Der bekannte Professor für Politologie Evgenii Dainov, der übrigens ein alteingefleischter Rocker ist, stellte unlängst im Literaturklub „Die Feder“ seine Sammlung mit Erzählungen über die Wendezeit vor. Das Buch heißt „Wendebeginn – Aufzeichnungen über die Revolution 1989 bis 1996“ und ist der zweite Band einer Trilogie, die der jüngsten Geschichte Bulgariens gewidmet ist.
„Ich begann förmlich auf der Straße zu schreiben, als ich mich an den Straßenprotesten der Wendezeit beteiligte“, erzählt Evgenii Dainov. „Das Buch ist also eine Art Geschichtsdarstellung – es erzählt Dinge, die mir und anderen Menschen passiert sind und die wir gesehen haben, wie zum Beispiel die Brandschatzung des Parteigebäudes der Kommunisten. Alles Gesehene habe ich beschrieben, ohne jedoch ausführlich zu kommentieren. Die Schlussfolgerungen können die Leser ziehen.“
Trotz der recht turbulenten Ereignisse sei das Buch optimistisch, meint der Autor. Die Dinge, die passieren müssen, geschehen auch in Bulgarien, wenn auch langsam und ungeordnet. Ihnen hafte jedoch eine komische Seite an, und so betont Dainov den unterhaltenden Charakter seines Buches. Es enthalte keine tiefgreifenden politischen Analysen.
„Die Revolutionen sind schon lange nicht mehr das, was sie waren – die Bastille wird gestürmt, eingenommen und schon kommt der nächste Diktator, wie Napoleon“, scherzt Evgenii Dainov. „Die Revolutionen vom Ende des 20. und dem Beginn des 21. Jahrhunderts sind friedlich, enden aber auch nicht immer erfolgreich. 1989 schaffte es jedoch Osteuropa, sich zu befreien. Eine andere Frage ist, wie lange die einzelnen Länder brauchten – einigen gelang es bereits 1989/90. Wir Bulgaren sind recht zurückhaltend und auch nicht konsequent; wir waren aber bislang gezwungen, in gewissen Abständen Revolutionen mitzuerleben. Die jüngste „Episode“ war 2013 – die Proteste gegen die Regierung Orescharski. Nun schreiben wir das Jahr 2016 und es wird sicher auch solche „Episoden“ geben, weil sich in der Zwischenzeit erneut ungetane Arbeit angehäuft hat.“
Evgenii Dainov sieht in den neuen Revolutionen keine abgeschlossene Geschichte. Die Revolutionen gehen weiter, denn die Generation der Wende sei nun im reifen Mannesalter. Das Buch von Dainov enthalte aber auch eine andere Botschaft: die ernsten Dinge müssen nicht immer langweilig und schwer verständlich sein. Sie können durchaus auch bunt und unterhalten sein. Die Revolution sei, seinen Worten nach, im Endeffekt eine Art Vorstellung, ein Abenteuer, oder eine Fete. Dainov sieht in ihr einen Ausdruck des Freiheitswillens und der Würde, und falls man das nicht gebührend feiert, dann sei etwas nicht in Ordnung.

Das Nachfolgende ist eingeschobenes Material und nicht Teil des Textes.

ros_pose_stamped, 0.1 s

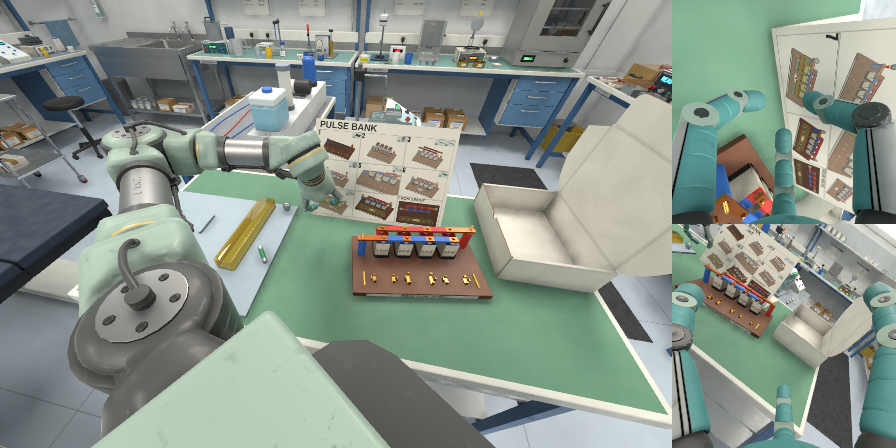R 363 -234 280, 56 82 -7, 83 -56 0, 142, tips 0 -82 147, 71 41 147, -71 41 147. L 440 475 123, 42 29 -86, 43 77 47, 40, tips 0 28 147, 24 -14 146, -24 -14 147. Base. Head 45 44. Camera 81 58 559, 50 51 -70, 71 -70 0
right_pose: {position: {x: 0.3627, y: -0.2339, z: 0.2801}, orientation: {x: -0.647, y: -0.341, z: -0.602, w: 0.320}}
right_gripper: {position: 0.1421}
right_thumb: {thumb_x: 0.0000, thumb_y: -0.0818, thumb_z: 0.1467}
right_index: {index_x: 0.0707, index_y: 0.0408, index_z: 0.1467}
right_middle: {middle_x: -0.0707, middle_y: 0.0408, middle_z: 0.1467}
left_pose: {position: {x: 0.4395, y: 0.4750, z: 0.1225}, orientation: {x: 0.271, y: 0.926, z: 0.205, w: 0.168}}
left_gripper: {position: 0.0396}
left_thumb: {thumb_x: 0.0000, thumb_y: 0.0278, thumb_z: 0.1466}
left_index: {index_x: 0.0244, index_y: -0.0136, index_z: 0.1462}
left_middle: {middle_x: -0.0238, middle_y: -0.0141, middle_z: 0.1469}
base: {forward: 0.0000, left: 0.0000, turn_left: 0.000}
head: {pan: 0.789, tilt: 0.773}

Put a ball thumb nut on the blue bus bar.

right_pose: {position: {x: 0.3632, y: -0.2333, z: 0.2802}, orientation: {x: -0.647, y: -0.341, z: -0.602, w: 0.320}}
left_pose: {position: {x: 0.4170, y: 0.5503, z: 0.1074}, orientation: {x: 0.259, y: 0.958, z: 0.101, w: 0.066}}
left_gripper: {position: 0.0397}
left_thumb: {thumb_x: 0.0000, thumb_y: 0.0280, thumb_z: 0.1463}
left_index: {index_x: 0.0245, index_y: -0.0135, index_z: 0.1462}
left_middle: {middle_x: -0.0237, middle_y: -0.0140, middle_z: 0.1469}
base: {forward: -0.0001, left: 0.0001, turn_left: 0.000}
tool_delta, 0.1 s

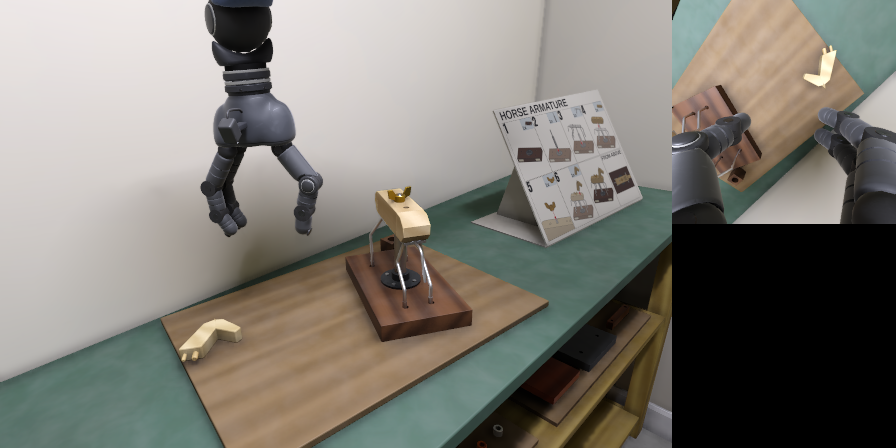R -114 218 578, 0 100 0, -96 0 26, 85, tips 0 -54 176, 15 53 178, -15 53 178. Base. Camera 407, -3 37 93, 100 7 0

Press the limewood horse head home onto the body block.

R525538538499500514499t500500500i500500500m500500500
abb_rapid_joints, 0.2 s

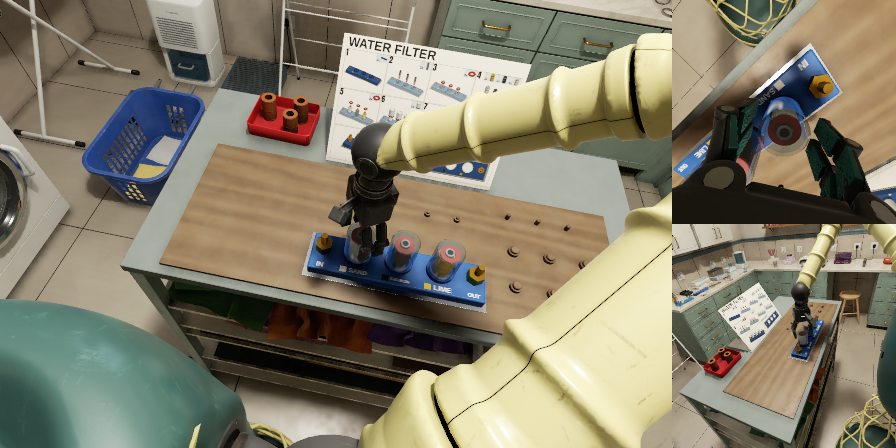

“Meine Sicht ist die eines Staubkorns in der Revolution”, meint bescheiden Dainov. „Mein Buch ist eine Erzählung von unten mit Blick nach oben. Unten ist es aber am interessantesten; wenn ich nach oben schaue, sehe ich nur den blauen Himmel“, sagte uns abschließend der bekannte Professor für Politologie Evgenii Dainov.